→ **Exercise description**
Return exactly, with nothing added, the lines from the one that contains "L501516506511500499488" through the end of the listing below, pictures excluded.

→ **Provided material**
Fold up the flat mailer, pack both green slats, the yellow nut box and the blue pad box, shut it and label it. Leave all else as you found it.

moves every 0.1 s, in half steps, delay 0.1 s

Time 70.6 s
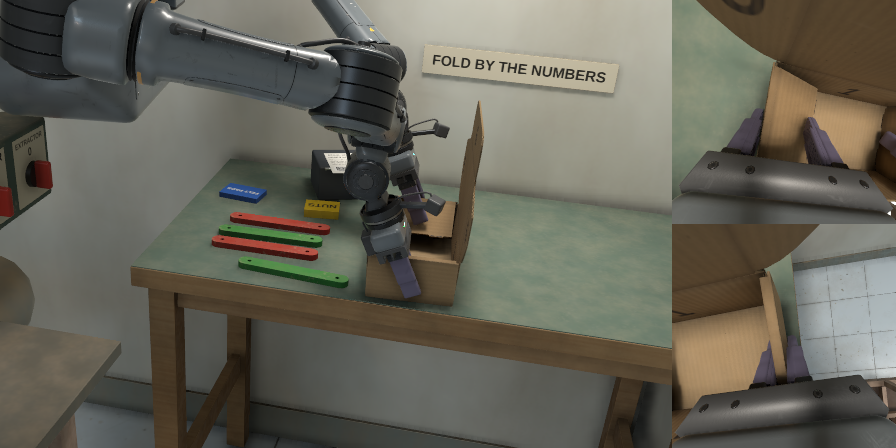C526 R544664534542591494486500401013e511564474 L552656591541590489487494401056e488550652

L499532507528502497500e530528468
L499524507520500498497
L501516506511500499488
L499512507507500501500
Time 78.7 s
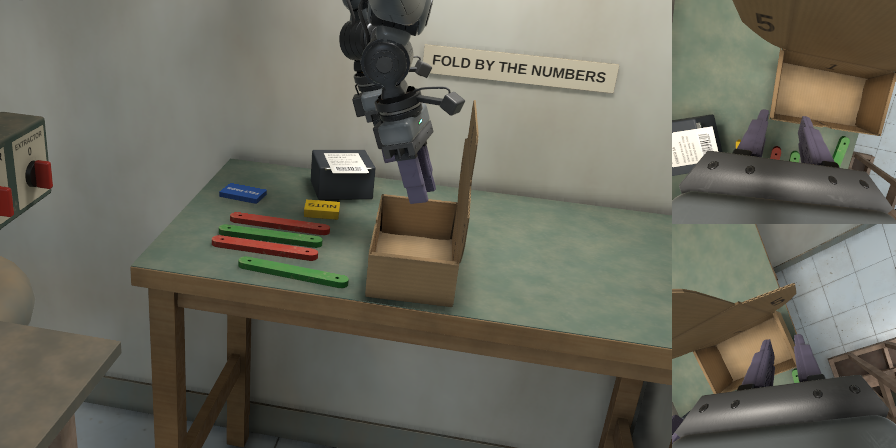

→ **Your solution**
L501516506511500499488
L499512507507500501500
Time 78.7 s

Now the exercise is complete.